Imagine like, (toji, gojo, geto, nanami, the gang from jjk2) meeting a little brat boy (reader) back then only for them to meet again in the present and then find out that the little brat boy (reader) was actually a tomboy when they were younger and is now currently a curvy athletic slim hot woman
FUCK.
(by the way reader was 10 when they met back then and is currently 19 when they meet again)
.。*♡warnings: slight suggestions, reader getting sexualized, gojo being gojo, crack, fluff.
.。*♡: reader would be called by "Mal" short for "Marlena" (you can ignore it if you want)
.。*♡characters: gojo.
.。*♡coming next: Naoya coming next...
.。*♡.。*♡.。*♡.。*♡.。*♡.。*♡.。*♡.。*♡.。*♡.。*♡.。*♡
when gojo was a student at jujutsu high 9 years ago he surely remembered meeting a ten year old boy there, he remembered the boy mentioned his name was Mal'? It was a weird name and a weird quiet kid but gojo brushed it off back then, he mainly focused on annoying the hell outta that kid back then.
Currently Gojo had recently found out through yuji and nobara's gossiping that a new student will be joining jujutsu high, and that student's name just happened to be Mal'. gojo rushed to be the first one to meet the new student, wondering if it really was the same kid from 9 year's ago
"Finally, about time we meet again-"
Gojo suddenly cut himself off as he finally looked up at the new student called Mal'
But..
the person standing there was a woman.
"Hm?....." The lady was staring at him calmly, she looked tall, athletic slim, yet curvy, with short hair reaching her ear.
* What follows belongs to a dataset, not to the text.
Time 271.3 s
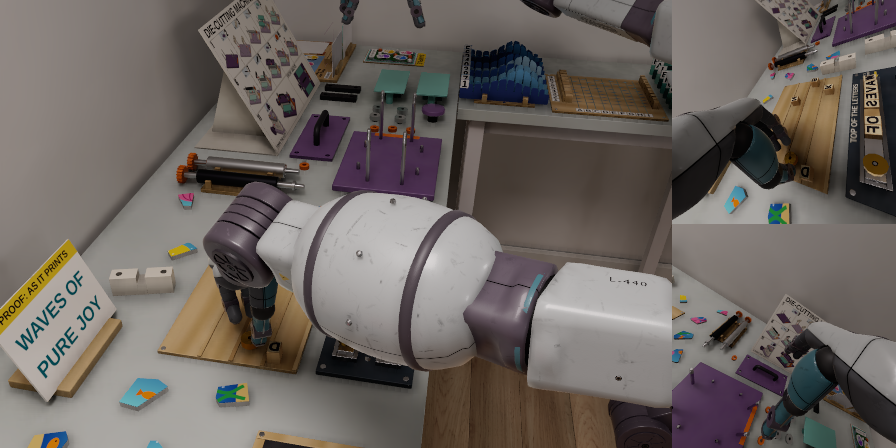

She was wearing a sleeveless turtleneck black sweater with the jujutsu high uniform jacket loosely worn around her shoulder's
"Huh?" Gojo was confused at why the student was a woman and not a boy like he thought "wait, are you the new student?"
"Yeah..." She replied calmly as she raised an eyebrow
"...but you're a girl?" He looked at her appearance again, dumbfounded.
"uhh....got a problem with that, pal?..." She tilted her head curiously, not understanding what was up with him.
Gojo realized he probably looked like a complete sexist douchebag, he tried covering it up with flashing a cheeky smile "No, it's just that, uh, I thought you were going to be a boy."
she cracked a laugh "Why would ya' think that?..."
He knew by asking what he was about to ask there will be two outcomes 1 he'll come out as an idiot in front of his new student at their first day, two might be the solution to this problem, so fuck it. "Huh...it's just that... 12 years ago while I was a student I met a kid at jujutsu high called Mal', a weird name I know right, anyway that kid was a boy, and he looked very much like you." Gojo had a somewhat worried look on his face waiting to see her reaction.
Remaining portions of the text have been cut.